Mr. Biden also said leaving the Supreme Court split 4-4 between conservative and liberal blocs, without a ninth justice, would create a “patchwork Constitution.” He said the Court will be unable to resolve conflicting rulings among appellate courts on basic freedoms such as the right to be free from unreasonable searches or the right to free speech.
“Laws will be constitutional in some parts of the country and unconstitutional in others,” Mr. Biden said. “A patchwork constitutional is hardly a national constitution at all.”
But Republicans pointed out that, in his 1992 remarks on the Senate floor, Mr. Biden made the opposite argument.
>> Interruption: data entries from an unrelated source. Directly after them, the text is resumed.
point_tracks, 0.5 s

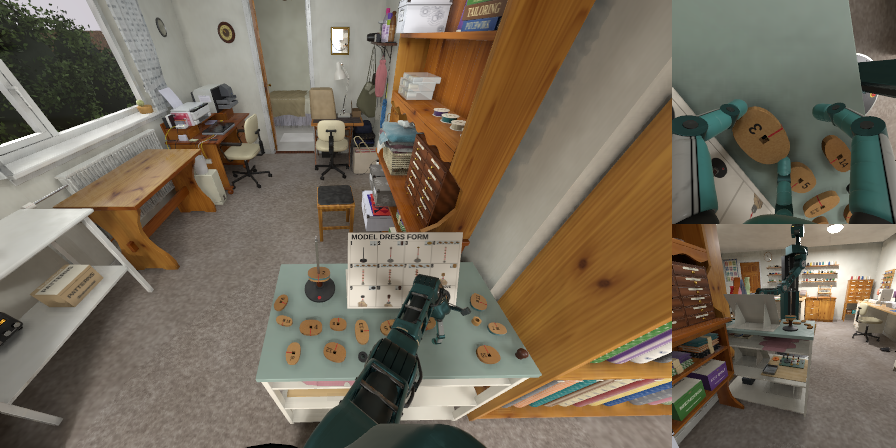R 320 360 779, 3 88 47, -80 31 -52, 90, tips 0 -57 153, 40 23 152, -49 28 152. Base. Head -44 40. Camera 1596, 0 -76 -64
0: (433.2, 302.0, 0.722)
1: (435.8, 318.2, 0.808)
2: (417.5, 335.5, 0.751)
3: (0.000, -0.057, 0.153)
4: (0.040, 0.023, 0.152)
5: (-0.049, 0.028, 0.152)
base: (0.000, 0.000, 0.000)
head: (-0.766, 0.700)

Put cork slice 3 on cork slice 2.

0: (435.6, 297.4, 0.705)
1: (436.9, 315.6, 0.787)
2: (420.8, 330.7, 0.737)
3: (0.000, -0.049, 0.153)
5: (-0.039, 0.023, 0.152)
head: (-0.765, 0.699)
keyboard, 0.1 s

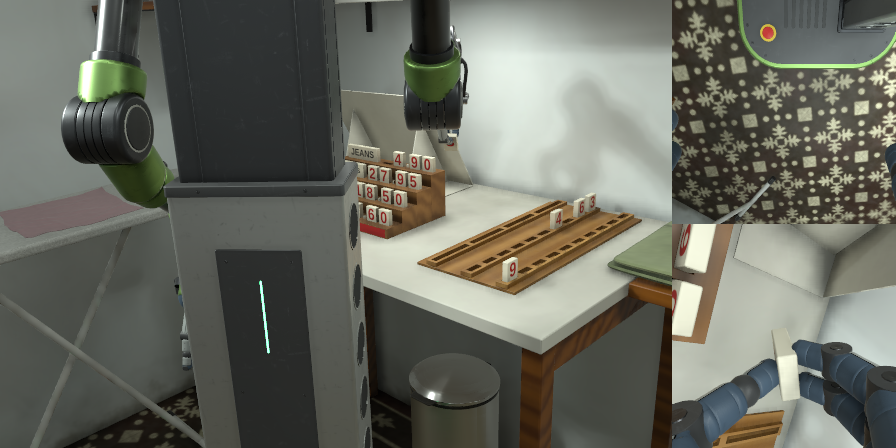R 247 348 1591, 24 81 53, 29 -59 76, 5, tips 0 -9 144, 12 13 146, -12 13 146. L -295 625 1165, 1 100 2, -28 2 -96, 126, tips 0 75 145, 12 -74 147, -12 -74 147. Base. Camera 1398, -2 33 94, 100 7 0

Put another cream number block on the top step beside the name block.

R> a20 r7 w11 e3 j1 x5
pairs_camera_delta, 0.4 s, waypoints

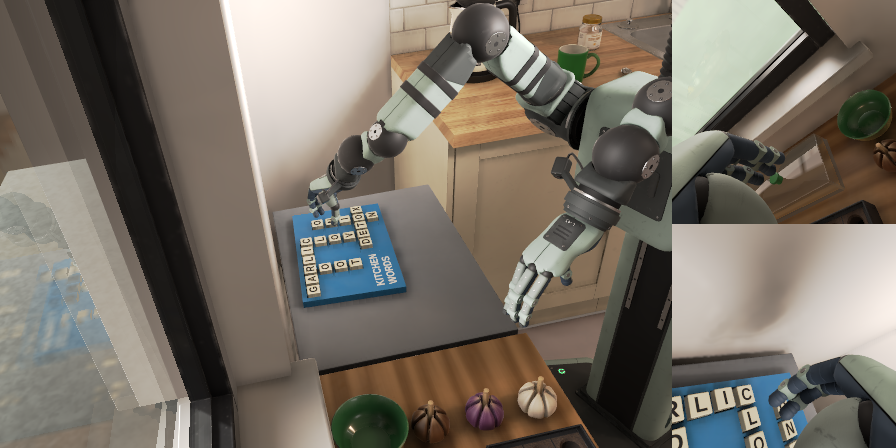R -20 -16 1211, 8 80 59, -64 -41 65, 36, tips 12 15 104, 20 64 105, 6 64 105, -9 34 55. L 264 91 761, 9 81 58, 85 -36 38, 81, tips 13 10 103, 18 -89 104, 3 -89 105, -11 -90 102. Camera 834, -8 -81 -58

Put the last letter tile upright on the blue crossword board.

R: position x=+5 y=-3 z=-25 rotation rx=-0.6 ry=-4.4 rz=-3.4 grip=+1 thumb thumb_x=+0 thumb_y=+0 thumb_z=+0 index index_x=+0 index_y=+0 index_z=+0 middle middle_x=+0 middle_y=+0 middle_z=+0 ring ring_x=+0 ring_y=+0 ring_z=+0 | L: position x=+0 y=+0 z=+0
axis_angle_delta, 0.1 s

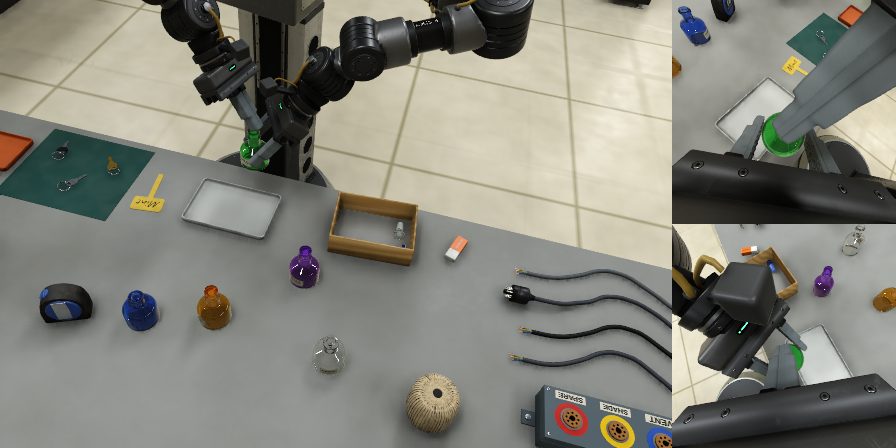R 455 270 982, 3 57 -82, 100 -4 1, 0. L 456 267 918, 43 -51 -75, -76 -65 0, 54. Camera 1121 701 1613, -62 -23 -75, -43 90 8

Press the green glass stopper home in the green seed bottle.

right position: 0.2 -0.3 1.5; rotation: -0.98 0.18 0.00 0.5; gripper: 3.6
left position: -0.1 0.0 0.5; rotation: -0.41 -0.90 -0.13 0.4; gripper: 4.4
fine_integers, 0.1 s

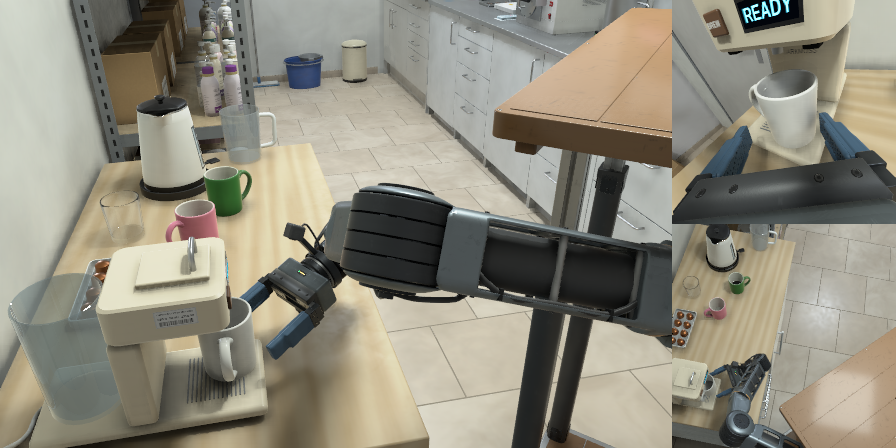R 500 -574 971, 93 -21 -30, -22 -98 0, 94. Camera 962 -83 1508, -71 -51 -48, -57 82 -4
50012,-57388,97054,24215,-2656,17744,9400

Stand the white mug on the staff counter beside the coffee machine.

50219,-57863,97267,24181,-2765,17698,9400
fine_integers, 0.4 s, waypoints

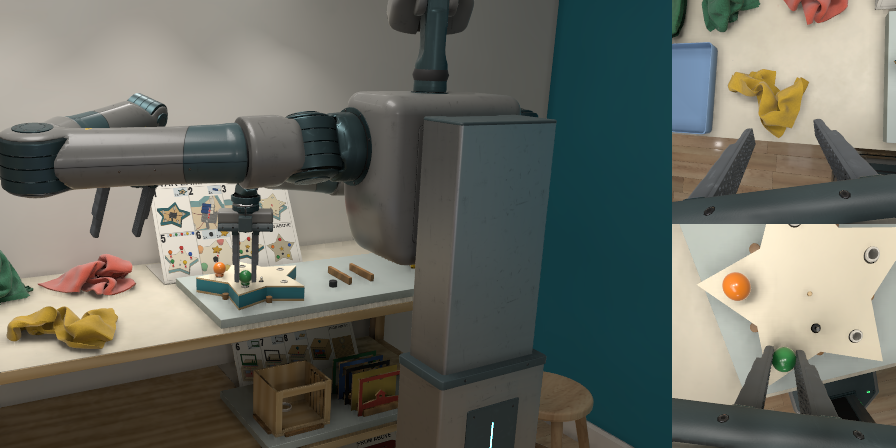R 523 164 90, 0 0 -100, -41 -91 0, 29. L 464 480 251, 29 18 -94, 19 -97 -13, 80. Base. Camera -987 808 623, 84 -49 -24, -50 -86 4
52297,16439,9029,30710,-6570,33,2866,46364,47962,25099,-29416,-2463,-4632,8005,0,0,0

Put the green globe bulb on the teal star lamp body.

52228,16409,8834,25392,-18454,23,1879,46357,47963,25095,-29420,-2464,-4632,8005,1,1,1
Back then, he said the costs of a divided Court “are quite minor compared to the costs that a nominee, the president, the Senate and the nation would have to pay for what would assuredly be a bitter fight.”
Mr. Biden said that when he served as chairman of the Senate Judiciary Committee or as the panel’s ranking Democrat, all eight Supreme Court nominees received confirmation votes.
“Every nominee was greeted by committee members,” Mr. Biden said. “Every nominee got a committee hearing. And every nominee, including Justice [Anthony] Kennedy in an election year, got an up-and-down vote. Not much at the time. Not most of the time. Every, single, solitary time.”
But back in 1992 Mr. Biden also made it clear that holding up a Supreme Court nomination in an election year wasn’t just practical, it was the best thing to do for the country.
“Some will criticize such a decision and say that it was nothing more than an attempt to save a seat on the court in hopes that a Democrat would be permitted to fill it,” Mr. Biden said at the time. “Instead, it would be our pragmatic conclusion that once the political season is underway — and it is — action on a Supreme Court nomination must be put off until after the election campaign is over. That is what is fair to the nominee and essential to the process.”
Judge Garland said Thursday he will sit out all cases before the U.S. Court of Appeals for the D.C. Circuit while his nomination is pending. In a statement provided to the National Law Journal, the court said Judge Garland will “cease participating in cases and matters, but will continue with his administrative duties as chief judge and as a member of the Judicial Conference of the United States.”
He won’t participate in 15 cases that he heard before he was nominated on March 16.